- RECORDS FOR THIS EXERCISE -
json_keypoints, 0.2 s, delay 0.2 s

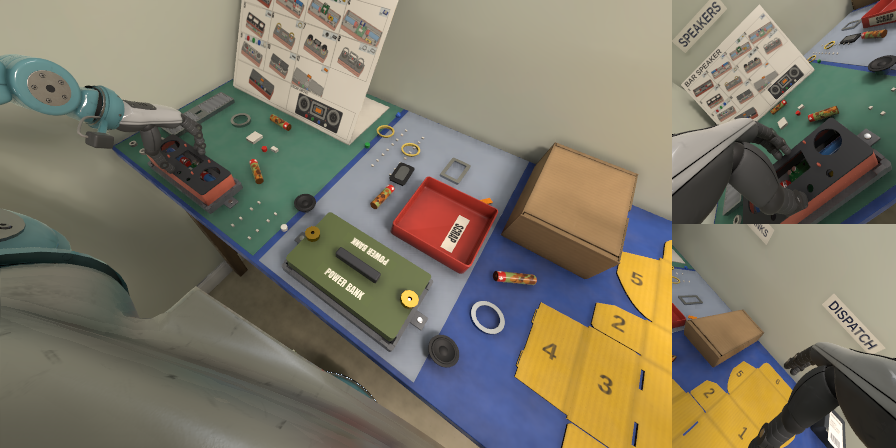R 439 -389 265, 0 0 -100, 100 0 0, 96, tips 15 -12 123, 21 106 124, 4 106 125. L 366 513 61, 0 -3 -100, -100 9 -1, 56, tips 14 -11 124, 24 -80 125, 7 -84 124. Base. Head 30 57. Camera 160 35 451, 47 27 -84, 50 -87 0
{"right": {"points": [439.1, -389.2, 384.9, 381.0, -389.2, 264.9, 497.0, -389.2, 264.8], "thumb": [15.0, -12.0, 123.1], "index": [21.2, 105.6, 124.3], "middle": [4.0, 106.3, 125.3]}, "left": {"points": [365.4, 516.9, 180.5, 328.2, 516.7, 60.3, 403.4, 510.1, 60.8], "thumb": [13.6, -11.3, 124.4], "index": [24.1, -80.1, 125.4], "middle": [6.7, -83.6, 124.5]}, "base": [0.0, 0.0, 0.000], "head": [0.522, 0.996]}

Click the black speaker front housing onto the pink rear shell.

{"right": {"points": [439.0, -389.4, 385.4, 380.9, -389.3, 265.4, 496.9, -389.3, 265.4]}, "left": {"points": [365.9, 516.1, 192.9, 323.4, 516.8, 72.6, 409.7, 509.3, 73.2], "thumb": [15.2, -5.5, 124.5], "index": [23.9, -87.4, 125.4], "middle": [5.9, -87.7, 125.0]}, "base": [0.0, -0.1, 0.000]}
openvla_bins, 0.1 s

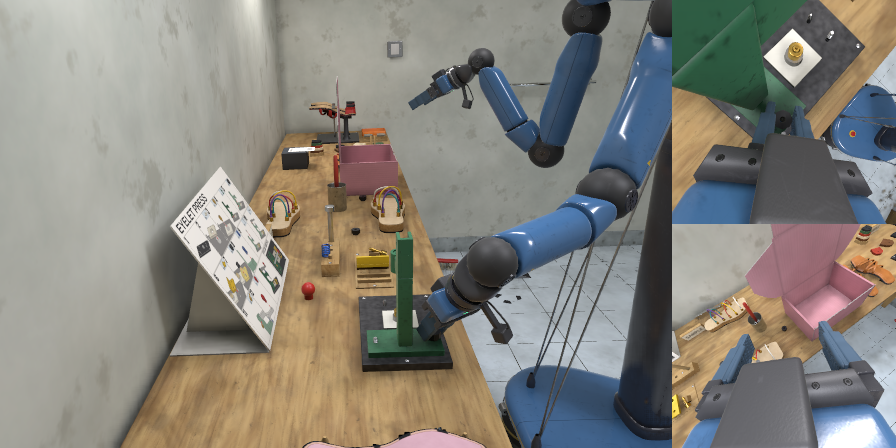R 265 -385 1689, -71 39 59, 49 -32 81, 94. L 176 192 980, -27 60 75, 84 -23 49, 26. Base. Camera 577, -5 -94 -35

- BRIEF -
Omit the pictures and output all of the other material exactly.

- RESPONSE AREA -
json_keypoints, 0.2 s, delay 0.2 s

R 439 -389 265, 0 0 -100, 100 0 0, 96, tips 15 -12 123, 21 106 124, 4 106 125. L 366 513 61, 0 -3 -100, -100 9 -1, 56, tips 14 -11 124, 24 -80 125, 7 -84 124. Base. Head 30 57. Camera 160 35 451, 47 27 -84, 50 -87 0
{"right": {"points": [439.1, -389.2, 384.9, 381.0, -389.2, 264.9, 497.0, -389.2, 264.8], "thumb": [15.0, -12.0, 123.1], "index": [21.2, 105.6, 124.3], "middle": [4.0, 106.3, 125.3]}, "left": {"points": [365.4, 516.9, 180.5, 328.2, 516.7, 60.3, 403.4, 510.1, 60.8], "thumb": [13.6, -11.3, 124.4], "index": [24.1, -80.1, 125.4], "middle": [6.7, -83.6, 124.5]}, "base": [0.0, 0.0, 0.000], "head": [0.522, 0.996]}

Click the black speaker front housing onto the pink rear shell.

{"right": {"points": [439.0, -389.4, 385.4, 380.9, -389.3, 265.4, 496.9, -389.3, 265.4]}, "left": {"points": [365.9, 516.1, 192.9, 323.4, 516.8, 72.6, 409.7, 509.3, 73.2], "thumb": [15.2, -5.5, 124.5], "index": [23.9, -87.4, 125.4], "middle": [5.9, -87.7, 125.0]}, "base": [0.0, -0.1, 0.000]}
openvla_bins, 0.1 s

R 265 -385 1689, -71 39 59, 49 -32 81, 94. L 176 192 980, -27 60 75, 84 -23 49, 26. Base. Camera 577, -5 -94 -35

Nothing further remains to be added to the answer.